Future Uncertainty : The most important source of uncertainty in the context of prognostics is due to the fact that the future is unknown, i.e. both the loading and operating conditions are not known precisely, and it is important to assess the uncertainty in loading and environmental conditions before performing prognostics. If these quantities were known precisely (without any uncertainty), then there would be no uncertainty regarding the true remaining useful life of the component/system. However, this true RUL needs to be estimated using a model; the usage of a model imparts additional uncertainty as explained below.
Modeling Uncertainty : It is necessary to use a functional model in order to predict future state behavior. Further, as mentioned before, the end-of-life is also defined using a Boolean threshold function which indicates end-of-life by checking whether failure has occurred or not. These two models are jointly used to predict the RUL, and may either be physics-based or data-driven. It may be practically impossible develop models which accurately predict reality. Modeling uncertainty represents the difference between the predicted response and the true response (which can neither be known nor measured accurately), and comprises of several parts: model parameters, model form, and process noise. While it may be possible to quantify these terms until the time of prediction, it is practically challenging to know their values at future time instants.

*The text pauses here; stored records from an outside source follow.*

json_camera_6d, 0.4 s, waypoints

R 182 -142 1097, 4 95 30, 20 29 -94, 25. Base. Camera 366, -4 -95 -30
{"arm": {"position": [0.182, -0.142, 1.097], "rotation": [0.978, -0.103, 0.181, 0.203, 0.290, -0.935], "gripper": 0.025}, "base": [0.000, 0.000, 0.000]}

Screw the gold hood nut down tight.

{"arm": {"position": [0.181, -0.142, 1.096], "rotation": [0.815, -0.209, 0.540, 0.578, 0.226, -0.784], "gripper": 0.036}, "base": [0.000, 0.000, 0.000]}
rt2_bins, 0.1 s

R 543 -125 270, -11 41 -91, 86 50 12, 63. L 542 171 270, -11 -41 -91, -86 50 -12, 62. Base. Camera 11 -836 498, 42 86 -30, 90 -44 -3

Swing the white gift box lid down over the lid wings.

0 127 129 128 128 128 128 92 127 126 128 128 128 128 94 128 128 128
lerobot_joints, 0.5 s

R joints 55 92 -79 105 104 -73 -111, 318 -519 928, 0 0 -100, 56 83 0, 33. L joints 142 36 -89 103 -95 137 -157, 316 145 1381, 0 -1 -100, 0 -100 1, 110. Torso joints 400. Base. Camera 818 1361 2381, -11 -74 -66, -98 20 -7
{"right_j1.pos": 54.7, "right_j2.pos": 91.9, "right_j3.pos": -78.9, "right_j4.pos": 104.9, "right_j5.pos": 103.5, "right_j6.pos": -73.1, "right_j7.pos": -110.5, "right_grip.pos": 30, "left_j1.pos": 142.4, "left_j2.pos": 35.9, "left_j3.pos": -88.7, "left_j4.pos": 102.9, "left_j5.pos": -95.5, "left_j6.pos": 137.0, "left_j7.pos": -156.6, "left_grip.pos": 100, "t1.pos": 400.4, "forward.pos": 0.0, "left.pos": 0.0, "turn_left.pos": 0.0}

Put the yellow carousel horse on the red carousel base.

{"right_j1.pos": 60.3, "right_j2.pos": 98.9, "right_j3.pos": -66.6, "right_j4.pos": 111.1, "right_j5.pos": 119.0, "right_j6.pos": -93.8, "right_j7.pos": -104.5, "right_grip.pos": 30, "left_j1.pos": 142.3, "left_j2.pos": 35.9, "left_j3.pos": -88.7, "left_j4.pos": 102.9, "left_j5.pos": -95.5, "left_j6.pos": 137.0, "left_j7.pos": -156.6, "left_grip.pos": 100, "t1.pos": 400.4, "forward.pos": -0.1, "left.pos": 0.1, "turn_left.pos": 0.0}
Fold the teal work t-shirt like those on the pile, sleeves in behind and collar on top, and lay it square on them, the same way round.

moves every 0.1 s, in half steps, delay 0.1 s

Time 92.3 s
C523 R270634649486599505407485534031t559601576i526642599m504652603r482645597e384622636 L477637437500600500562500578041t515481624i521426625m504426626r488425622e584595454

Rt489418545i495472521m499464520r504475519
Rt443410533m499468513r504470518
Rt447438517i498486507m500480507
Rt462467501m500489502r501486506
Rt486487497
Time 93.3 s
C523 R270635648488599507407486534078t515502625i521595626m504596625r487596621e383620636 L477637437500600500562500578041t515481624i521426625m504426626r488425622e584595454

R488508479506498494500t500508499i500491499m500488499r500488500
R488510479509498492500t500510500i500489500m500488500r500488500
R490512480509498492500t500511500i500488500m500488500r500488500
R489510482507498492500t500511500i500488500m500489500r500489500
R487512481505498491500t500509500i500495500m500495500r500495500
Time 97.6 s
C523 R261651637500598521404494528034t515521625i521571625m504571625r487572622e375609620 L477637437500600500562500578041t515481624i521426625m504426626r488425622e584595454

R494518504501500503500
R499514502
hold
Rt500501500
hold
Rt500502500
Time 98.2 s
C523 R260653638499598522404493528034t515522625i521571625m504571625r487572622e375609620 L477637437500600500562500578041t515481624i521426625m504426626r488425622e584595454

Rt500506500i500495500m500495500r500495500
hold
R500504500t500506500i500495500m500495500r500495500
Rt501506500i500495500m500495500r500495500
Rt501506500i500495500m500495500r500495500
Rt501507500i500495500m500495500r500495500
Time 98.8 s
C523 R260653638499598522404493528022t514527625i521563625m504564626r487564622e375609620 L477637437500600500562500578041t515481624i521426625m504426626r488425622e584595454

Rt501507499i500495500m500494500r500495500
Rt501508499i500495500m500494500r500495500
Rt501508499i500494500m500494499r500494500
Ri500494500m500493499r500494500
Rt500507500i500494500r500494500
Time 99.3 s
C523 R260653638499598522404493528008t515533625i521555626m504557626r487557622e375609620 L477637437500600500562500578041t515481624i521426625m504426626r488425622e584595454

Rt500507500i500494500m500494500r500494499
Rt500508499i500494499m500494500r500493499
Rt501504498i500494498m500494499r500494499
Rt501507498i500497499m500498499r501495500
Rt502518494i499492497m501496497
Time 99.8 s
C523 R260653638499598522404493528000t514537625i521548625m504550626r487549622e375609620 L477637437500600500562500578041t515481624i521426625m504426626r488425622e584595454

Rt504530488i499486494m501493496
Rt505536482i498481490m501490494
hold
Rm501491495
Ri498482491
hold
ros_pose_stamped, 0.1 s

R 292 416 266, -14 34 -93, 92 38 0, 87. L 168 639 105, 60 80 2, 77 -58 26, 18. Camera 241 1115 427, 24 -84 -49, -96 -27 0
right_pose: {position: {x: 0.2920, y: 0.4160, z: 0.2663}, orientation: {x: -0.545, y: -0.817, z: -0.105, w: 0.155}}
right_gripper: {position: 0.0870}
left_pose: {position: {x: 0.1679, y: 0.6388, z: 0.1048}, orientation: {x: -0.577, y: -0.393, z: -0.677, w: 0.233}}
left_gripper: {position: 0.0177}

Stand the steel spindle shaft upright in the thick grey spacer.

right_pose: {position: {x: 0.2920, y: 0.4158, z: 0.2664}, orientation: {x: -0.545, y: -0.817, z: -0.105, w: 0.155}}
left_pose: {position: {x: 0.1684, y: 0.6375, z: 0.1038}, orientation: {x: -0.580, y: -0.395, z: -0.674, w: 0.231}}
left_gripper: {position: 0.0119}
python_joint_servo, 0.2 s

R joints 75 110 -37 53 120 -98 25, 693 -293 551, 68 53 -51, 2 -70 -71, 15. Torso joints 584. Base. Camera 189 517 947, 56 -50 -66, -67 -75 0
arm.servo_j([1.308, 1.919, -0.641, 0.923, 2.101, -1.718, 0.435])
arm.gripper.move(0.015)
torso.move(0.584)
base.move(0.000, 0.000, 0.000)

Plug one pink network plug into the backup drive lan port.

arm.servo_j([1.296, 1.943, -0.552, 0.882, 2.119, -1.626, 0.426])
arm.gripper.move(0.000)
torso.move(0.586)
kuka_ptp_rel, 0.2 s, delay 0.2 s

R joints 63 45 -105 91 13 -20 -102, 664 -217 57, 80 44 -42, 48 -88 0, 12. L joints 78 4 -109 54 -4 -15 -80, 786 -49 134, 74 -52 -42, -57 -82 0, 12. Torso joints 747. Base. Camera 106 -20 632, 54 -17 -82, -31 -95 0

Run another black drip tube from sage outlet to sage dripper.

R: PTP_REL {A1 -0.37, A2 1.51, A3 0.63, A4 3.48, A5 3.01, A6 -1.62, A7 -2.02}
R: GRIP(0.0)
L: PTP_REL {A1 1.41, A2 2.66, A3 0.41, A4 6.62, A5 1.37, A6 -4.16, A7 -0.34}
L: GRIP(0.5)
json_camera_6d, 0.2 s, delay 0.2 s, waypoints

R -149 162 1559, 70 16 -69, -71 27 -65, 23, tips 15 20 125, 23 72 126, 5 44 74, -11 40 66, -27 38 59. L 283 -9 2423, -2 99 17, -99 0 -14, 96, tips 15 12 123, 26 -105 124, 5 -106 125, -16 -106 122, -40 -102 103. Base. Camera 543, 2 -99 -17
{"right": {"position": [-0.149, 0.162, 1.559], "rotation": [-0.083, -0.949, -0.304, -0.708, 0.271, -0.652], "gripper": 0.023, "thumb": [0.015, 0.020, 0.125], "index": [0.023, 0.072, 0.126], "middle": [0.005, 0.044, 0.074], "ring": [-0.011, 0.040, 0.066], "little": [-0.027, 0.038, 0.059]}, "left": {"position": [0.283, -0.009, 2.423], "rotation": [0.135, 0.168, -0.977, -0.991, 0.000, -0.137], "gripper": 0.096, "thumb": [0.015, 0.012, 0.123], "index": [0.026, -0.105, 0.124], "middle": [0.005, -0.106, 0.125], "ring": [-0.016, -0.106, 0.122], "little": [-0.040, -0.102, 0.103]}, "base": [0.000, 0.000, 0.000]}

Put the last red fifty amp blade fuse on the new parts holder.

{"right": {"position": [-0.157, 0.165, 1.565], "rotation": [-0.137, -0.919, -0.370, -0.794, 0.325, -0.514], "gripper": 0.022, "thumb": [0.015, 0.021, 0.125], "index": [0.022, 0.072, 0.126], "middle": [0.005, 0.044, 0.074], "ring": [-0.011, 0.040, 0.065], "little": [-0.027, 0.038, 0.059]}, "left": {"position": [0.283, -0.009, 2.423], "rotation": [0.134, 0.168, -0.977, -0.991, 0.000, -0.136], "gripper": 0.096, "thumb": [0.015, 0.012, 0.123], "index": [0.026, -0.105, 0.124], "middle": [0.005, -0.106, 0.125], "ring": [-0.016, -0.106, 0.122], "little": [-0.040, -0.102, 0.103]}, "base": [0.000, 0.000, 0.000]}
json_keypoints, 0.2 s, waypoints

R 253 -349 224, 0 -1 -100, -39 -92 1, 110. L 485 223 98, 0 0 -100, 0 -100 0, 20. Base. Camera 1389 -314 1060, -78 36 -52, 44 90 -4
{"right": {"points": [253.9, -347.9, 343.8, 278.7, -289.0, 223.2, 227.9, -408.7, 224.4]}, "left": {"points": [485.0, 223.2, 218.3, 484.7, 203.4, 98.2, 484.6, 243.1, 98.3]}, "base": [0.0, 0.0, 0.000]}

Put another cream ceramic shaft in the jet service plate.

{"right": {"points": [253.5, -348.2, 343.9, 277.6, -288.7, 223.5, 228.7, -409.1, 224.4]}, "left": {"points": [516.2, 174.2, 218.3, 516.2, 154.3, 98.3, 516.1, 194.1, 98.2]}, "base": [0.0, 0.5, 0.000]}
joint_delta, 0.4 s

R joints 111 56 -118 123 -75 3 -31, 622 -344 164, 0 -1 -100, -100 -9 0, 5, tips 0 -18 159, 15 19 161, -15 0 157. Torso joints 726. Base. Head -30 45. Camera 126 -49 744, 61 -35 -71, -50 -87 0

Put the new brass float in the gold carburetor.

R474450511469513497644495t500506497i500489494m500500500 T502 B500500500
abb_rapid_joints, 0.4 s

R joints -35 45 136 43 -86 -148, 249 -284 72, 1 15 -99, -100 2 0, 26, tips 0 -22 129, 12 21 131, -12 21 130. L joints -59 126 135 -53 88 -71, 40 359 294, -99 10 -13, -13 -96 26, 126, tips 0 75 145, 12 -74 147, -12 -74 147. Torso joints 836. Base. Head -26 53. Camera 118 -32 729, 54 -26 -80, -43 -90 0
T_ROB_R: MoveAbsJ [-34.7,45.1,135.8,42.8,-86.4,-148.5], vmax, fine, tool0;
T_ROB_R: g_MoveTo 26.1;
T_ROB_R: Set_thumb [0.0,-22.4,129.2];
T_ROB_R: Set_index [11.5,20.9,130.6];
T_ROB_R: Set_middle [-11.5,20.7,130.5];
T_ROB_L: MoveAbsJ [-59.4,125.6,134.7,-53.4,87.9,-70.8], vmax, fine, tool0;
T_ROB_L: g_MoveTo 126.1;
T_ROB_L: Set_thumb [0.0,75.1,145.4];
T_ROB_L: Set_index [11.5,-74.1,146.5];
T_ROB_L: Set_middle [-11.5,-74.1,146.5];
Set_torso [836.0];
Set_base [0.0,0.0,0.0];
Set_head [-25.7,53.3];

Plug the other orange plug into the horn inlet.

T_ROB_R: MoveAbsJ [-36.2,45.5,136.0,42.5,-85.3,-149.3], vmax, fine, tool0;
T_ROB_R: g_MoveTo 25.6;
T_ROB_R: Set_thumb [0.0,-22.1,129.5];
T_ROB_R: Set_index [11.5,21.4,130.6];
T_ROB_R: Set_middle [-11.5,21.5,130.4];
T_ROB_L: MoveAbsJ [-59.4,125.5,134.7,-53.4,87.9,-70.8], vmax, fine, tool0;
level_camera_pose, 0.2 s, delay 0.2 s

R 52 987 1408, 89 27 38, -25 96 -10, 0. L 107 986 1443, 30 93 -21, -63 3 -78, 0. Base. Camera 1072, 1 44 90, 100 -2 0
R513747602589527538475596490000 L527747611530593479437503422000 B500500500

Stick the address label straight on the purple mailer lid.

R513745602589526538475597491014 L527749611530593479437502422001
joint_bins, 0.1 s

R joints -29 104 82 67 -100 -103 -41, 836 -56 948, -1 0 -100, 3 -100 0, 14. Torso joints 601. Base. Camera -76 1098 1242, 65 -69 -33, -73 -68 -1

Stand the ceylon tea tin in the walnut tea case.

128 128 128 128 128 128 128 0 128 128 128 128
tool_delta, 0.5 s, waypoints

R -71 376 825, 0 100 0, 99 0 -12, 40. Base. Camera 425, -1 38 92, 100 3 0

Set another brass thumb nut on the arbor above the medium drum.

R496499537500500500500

Prediction Method Uncertainty : Even if all the above sources of uncertainty can be quantified accurately, it is necessary to quantify their combined effect on the RUL prediction, and thereby, quantify the overall uncertainty in the RUL prediction. It may not be possible to do this accurately in practice and leads to additional uncertainty.
The ultimate goal of prognostics is to systematically quantify the combined effect of the different sources of uncertainty, estimate the uncertainty in the future state prediction, and quantify the uncertainty in the remaining useful life prediction. This information is essential for decision-making in the context of health management, and a generic mathematical framework for uncertainty quantification is being developed for this purpose.